With the slaughterhouse closed, farmers have few if any options to take their hogs to market. If the plant doesn’t reopen soon, some farmers may have to start killing their hogs, said Glenn Muller, executive director of the South Dakota Pork Producers Council.
“That’s a last-case resort, and I think every day we get closer to that point,” Muller said on Monday. “We’re hoping for a bright spot, some agreement that can be made… but every day becomes a little more critical.”
Zering, the N.C. State professor, said he is not aware of any hogs in the U.S. having to be euthanized. But he understands how it could happen.
“Since pigs are 5 to 6 months old when they go to market and are conceived 9 to 10 months before they go to market, it is difficult in the short term to reduce the number of pigs reaching market age,” Zering said in an email.

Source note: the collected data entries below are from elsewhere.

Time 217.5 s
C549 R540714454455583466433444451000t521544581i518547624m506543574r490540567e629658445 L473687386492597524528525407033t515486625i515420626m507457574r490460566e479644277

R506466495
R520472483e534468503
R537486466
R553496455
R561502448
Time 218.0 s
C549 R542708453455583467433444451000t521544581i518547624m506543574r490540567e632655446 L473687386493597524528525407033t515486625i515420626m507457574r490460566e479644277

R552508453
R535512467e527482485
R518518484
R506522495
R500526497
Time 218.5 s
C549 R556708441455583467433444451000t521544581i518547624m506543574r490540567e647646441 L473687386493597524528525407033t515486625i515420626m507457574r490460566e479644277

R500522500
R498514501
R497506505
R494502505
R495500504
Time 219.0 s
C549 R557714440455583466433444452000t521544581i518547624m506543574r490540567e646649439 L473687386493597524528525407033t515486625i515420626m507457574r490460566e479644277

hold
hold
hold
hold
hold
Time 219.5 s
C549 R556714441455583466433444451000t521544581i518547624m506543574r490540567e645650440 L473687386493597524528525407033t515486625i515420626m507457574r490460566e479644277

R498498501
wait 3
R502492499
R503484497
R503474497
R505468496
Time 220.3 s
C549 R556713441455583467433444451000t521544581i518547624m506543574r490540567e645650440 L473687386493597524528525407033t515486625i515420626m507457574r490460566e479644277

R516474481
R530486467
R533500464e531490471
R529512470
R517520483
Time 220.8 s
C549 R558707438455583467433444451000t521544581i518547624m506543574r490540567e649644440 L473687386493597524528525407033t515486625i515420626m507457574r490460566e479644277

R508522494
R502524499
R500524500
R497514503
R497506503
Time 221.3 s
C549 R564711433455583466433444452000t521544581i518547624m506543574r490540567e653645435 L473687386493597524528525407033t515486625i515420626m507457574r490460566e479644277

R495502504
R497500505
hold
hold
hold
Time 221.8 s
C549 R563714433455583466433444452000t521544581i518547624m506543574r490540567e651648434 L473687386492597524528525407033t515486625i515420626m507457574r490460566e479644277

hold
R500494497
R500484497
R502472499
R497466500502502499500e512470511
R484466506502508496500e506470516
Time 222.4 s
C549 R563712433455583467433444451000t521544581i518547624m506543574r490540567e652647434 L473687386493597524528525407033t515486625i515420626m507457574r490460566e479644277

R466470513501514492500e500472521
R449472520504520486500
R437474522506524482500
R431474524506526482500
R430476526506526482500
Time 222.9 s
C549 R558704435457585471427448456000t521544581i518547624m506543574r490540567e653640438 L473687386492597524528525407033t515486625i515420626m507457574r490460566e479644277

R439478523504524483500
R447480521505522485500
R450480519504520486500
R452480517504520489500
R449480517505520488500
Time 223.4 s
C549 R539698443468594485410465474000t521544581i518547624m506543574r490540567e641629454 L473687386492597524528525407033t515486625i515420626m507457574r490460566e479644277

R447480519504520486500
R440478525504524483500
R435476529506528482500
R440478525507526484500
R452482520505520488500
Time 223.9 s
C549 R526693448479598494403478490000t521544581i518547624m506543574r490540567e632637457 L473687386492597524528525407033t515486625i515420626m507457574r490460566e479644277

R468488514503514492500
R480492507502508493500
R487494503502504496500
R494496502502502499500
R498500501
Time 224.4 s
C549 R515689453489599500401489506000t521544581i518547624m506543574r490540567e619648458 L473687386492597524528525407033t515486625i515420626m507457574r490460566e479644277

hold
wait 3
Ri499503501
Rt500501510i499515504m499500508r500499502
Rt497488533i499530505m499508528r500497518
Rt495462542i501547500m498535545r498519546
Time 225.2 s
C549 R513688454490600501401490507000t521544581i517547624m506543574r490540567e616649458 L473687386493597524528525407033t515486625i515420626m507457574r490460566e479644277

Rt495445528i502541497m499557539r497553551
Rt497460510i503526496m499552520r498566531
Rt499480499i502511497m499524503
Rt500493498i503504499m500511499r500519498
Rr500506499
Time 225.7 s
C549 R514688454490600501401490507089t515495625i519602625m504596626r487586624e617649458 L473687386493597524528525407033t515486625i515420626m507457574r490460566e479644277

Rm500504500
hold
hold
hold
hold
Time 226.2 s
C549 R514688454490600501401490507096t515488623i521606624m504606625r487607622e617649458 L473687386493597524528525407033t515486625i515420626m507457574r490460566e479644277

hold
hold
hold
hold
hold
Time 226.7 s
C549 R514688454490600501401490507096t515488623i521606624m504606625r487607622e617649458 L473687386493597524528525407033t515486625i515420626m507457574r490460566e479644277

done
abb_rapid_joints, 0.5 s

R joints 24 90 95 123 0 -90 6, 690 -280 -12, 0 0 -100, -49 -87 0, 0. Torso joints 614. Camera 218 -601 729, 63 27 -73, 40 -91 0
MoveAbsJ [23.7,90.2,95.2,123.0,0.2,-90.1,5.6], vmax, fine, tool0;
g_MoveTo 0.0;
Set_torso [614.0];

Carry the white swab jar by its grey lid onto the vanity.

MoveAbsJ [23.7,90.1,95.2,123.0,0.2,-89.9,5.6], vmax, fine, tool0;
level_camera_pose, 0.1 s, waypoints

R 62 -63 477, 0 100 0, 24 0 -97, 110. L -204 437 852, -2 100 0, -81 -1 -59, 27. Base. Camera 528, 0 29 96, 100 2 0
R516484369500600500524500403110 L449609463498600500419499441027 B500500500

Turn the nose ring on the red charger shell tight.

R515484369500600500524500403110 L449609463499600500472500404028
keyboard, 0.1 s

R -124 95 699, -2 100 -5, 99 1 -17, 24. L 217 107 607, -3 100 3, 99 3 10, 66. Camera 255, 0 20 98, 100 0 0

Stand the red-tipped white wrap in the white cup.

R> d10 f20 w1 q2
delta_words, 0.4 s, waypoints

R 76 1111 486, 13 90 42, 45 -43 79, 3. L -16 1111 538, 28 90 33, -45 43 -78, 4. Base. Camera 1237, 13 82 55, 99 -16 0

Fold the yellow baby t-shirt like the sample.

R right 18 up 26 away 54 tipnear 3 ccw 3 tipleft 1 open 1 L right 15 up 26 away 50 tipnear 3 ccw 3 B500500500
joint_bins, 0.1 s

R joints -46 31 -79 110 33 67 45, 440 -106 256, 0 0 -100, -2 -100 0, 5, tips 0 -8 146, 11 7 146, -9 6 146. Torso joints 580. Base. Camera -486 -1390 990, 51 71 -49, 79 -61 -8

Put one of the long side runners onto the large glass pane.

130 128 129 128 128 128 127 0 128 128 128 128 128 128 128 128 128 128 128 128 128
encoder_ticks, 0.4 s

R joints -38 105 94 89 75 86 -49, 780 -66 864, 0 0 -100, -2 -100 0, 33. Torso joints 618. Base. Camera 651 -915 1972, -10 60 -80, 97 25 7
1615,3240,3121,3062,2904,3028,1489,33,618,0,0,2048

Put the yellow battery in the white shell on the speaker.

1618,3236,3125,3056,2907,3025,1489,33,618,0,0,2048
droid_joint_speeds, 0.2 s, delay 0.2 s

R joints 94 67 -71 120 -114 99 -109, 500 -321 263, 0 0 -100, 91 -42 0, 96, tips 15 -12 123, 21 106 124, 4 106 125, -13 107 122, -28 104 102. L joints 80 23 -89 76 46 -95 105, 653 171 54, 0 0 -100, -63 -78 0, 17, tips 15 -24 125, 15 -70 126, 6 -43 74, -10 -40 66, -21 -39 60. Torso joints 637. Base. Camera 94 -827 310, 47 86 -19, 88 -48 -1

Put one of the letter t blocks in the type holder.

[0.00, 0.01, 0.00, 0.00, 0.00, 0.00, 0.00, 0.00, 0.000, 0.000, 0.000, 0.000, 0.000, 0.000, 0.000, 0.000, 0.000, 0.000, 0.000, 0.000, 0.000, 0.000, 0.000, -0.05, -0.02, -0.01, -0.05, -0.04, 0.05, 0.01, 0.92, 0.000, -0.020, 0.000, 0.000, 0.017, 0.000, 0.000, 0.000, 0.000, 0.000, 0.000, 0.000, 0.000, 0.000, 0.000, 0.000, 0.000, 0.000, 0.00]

Now, in both North Carolina and South Dakota, hog farmers are worried about bankruptcy.
“It’s a tremendous financial and emotional strain on our producers right at this point in time and we’re very concerned about their financial and mental well-being,” Muller said.
This story was reported with help from Enlace Latino NC an independent nonprofit news organization publishing in Spanish that covers politics, government, immigration, and community affairs in North Carolina.
How do we know the meat is safe to eat ? I’m an at risk person so with the food shortage in N.C. I’m still thinking about throwing away the meat that came from Siler City, I have too many health issues. Any suggestions?
Thanks for commenting. I can tell you only that the CDC says there is no evidence that meat contains the coronavirus.
Who owns the Smithfield plants?
A Chinese company has owned Smithfield for quite a few years now.